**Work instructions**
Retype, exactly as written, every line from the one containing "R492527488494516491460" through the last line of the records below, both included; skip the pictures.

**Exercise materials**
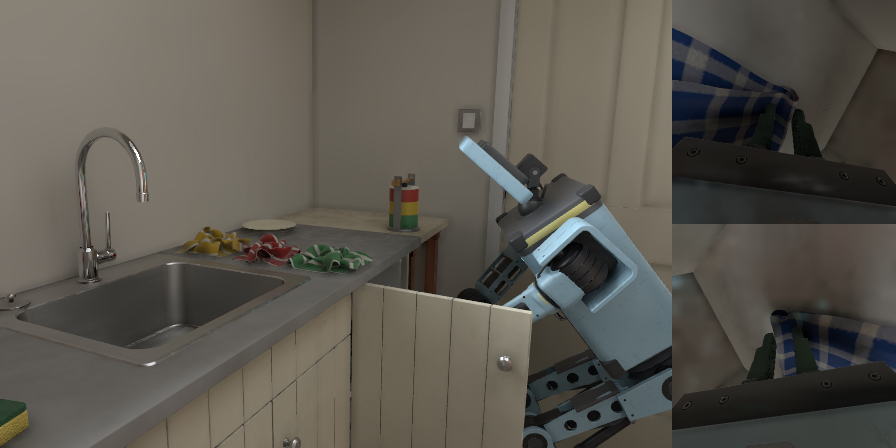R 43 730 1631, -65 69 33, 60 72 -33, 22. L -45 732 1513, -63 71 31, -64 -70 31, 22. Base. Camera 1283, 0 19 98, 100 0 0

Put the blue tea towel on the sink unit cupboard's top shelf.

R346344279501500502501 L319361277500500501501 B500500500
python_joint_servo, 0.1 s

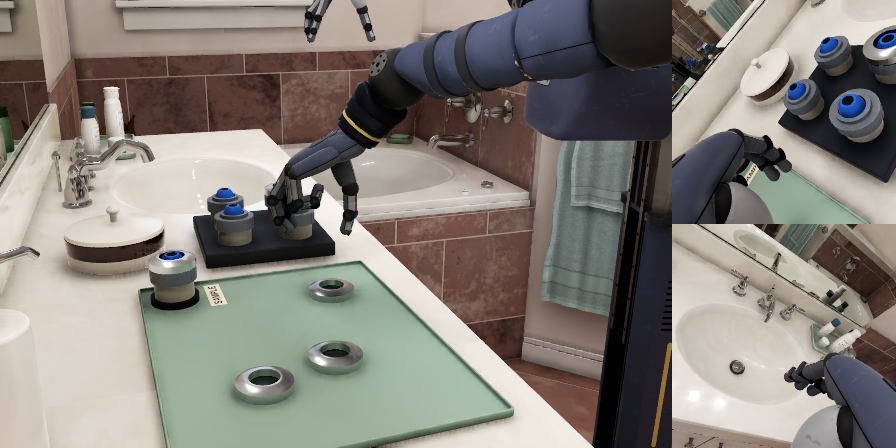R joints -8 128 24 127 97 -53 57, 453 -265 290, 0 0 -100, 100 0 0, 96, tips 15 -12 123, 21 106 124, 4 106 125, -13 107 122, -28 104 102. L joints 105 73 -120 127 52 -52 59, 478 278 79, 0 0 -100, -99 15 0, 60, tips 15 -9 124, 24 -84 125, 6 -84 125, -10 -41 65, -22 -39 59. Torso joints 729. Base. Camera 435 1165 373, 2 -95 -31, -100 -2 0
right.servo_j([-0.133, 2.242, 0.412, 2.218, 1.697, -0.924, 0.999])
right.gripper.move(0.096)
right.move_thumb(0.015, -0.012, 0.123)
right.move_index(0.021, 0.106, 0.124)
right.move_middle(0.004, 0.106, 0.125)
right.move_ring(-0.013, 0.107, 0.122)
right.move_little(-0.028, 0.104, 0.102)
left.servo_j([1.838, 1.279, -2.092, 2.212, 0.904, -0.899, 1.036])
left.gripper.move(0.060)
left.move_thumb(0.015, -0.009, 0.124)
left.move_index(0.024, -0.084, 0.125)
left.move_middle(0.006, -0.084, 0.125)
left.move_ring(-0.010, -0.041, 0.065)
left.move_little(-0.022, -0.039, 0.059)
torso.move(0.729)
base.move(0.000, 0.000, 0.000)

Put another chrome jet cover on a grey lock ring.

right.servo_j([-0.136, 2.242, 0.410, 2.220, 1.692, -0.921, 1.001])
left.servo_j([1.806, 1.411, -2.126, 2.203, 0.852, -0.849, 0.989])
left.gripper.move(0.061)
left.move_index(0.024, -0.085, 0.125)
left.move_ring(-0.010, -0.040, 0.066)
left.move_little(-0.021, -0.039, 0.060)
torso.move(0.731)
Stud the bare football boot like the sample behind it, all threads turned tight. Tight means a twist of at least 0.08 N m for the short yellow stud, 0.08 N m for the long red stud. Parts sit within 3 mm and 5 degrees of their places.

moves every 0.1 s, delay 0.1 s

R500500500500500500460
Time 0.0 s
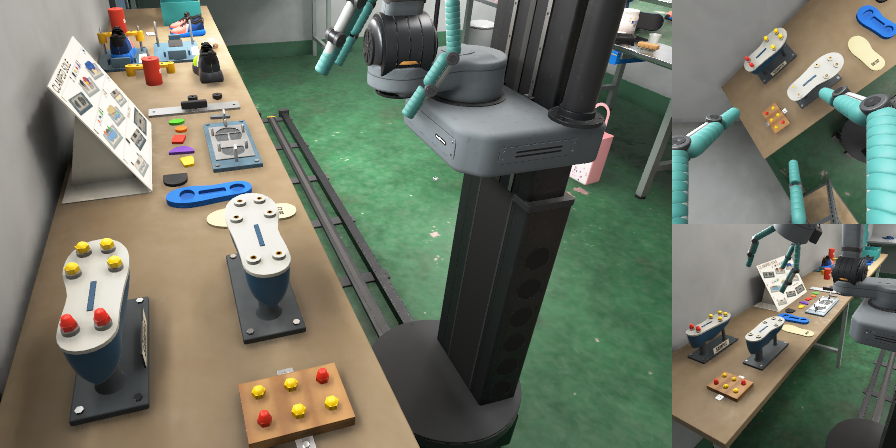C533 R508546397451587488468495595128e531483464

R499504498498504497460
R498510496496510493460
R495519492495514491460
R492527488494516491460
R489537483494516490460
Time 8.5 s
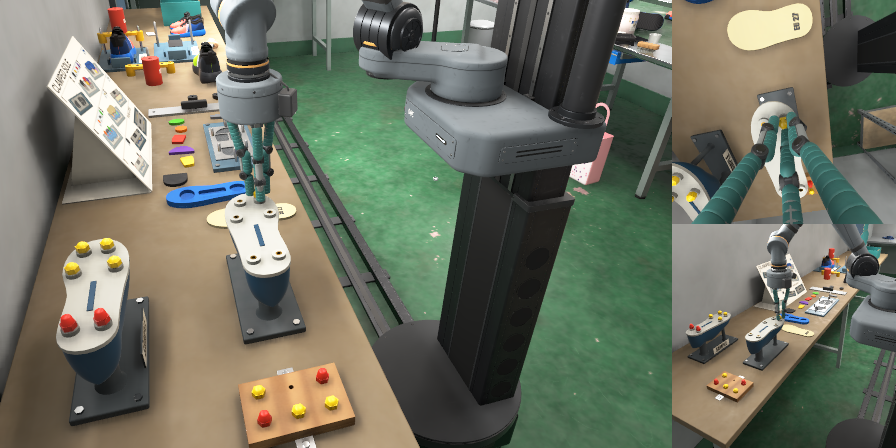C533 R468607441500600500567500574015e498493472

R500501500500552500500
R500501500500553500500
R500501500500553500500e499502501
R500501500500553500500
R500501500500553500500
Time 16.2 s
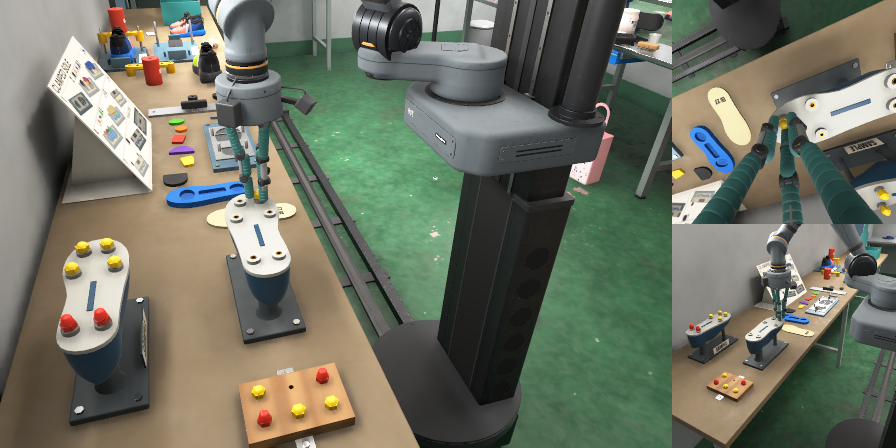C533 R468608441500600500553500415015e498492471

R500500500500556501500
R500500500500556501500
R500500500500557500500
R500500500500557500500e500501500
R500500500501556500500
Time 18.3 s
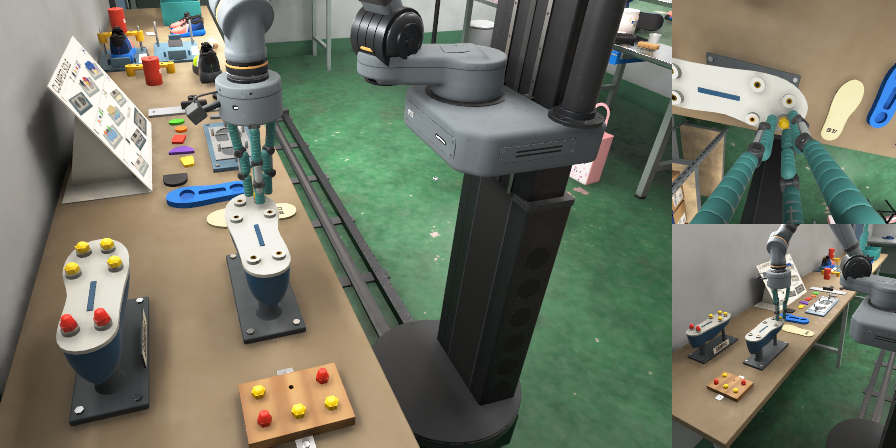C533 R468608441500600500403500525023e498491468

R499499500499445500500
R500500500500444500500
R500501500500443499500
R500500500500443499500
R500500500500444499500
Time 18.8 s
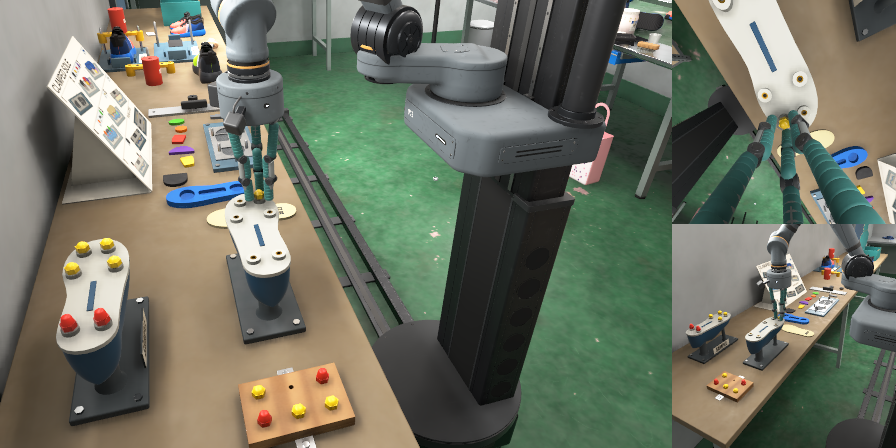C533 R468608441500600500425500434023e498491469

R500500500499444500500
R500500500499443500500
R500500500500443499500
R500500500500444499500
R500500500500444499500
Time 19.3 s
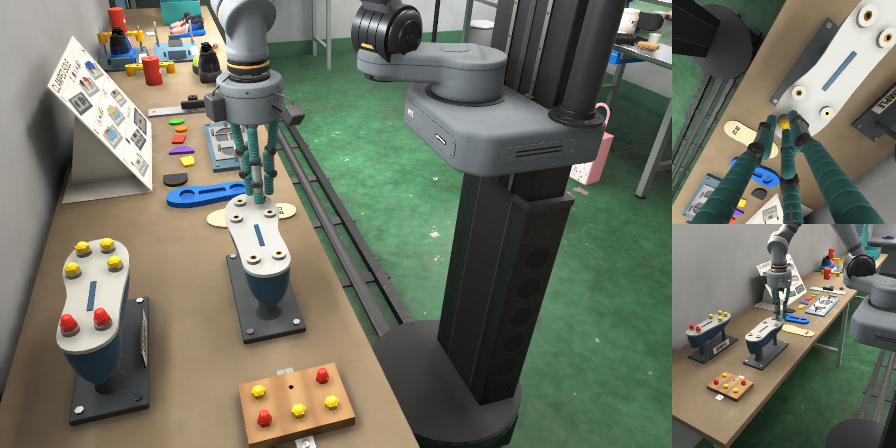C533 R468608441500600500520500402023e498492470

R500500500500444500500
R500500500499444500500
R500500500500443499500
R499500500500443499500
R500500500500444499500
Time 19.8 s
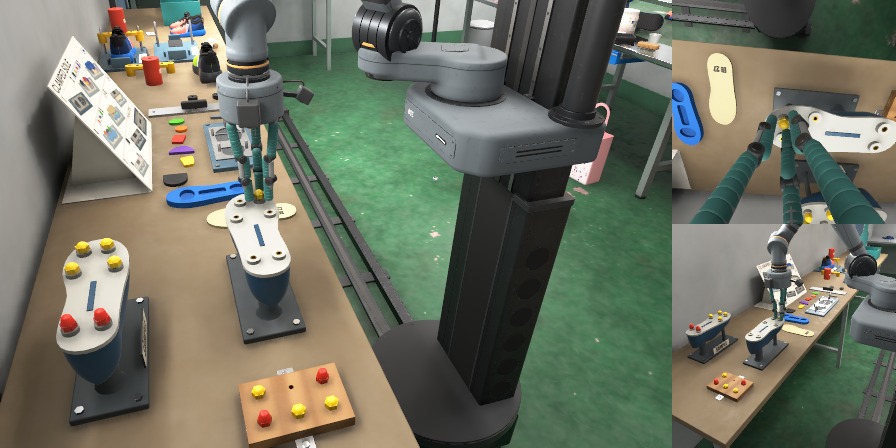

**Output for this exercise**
R492527488494516491460
R489537483494516490460
Time 8.5 s
C533 R468607441500600500567500574015e498493472

R500501500500552500500
R500501500500553500500
R500501500500553500500e499502501
R500501500500553500500
R500501500500553500500
Time 16.2 s
C533 R468608441500600500553500415015e498492471

R500500500500556501500
R500500500500556501500
R500500500500557500500
R500500500500557500500e500501500
R500500500501556500500
Time 18.3 s
C533 R468608441500600500403500525023e498491468

R499499500499445500500
R500500500500444500500
R500501500500443499500
R500500500500443499500
R500500500500444499500
Time 18.8 s
C533 R468608441500600500425500434023e498491469

R500500500499444500500
R500500500499443500500
R500500500500443499500
R500500500500444499500
R500500500500444499500
Time 19.3 s
C533 R468608441500600500520500402023e498492470

R500500500500444500500
R500500500499444500500
R500500500500443499500
R499500500500443499500
R500500500500444499500
Time 19.8 s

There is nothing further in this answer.